I have seen three approaches to “Completing the Square”, as shown below. Each successfully converts a quadratic equation into vertex form.  Which do you prefer, and why?

### First Approach

This approach moves all terms that are not part of a perfect square to the other side of the equation to get them out of the way. Therefore, it is only useful if you are working with an equation, or are able (and willing) to turn an expression into an equation:

$y=2x^2+12x+10$

$y-10=2x^2+12x$

$\frac{1}{2} y-5=x^2+6x$

$\frac{1}{2} y-5+(\frac{6}{2})^2=x^2+6x+(\frac{6}{2})^2$

$\frac{1}{2}y-5+9=x^2+6x+3^2$

$\frac{1}{2}y+4=(x+3)^2$

$\frac{1}{2}y=(x+3)^2-4$

$y=2(x+3)^2-8$

### Second Approach

This approach keeps everything on the same side of the equation, and is therefore suitable for use when working with expressions.
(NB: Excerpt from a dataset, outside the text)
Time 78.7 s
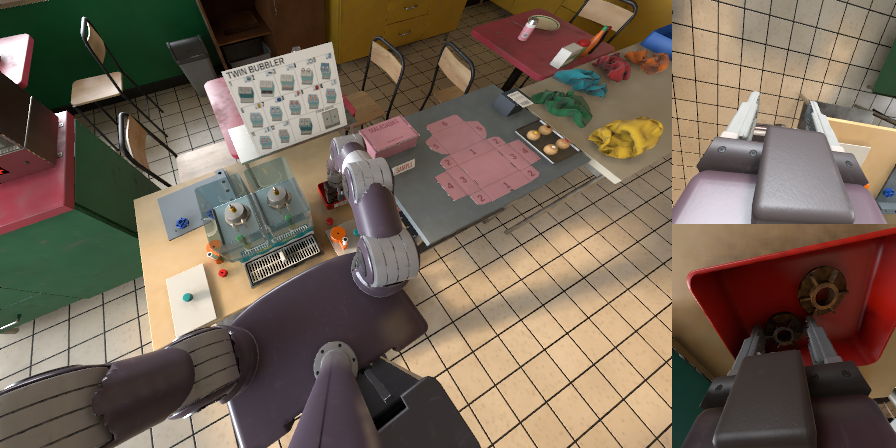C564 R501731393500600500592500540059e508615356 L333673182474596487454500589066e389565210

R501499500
It factors the leading coefficient out of all terms before proceeding:

$y=2x^2+12x+10$

$y=2[x^2+6x\;\;\;\;\;\;\;\;\;+5]$

$y=2[x^2+6x+(\frac{6}{2})^2-(\frac{6}{2})^2+5]$

$y=2[x^2+6x+3^2-3^2+5]$

$y=2[(x^2+6x+3^2)-3^2+5]$

$y=2[(x+3)^2-9+5]$

$y=2[(x+3)^2-4]$

$y=2(x+3)^2-8$

### Third Approach

This approach also keeps everything on the same side of the equation, and is therefore suitable for use when working with expressions or equation. It factors the leading coefficient out of only the two “x” terms:

$y=2x^2+12x+10$

$y=2[x^2+6x]+10$

$y=2[x^2+6x+(\frac{6}{2})^2-(\frac{6}{2})^2]+10$

$y=2[x^2+6x+3^2-3^2]+10$

$y=2[x^2+6x+3^2]-2\cdot 3^2+10$

$y=2[(x+3)^2]-18+10$

$y=2(x+3)^2-8$

### Discussion

From my perspective, each of the above approaches has advantages and disadvantages. I find two of the above approaches appealing, and one less so.  What do you think? Are there other other approaches I should include above?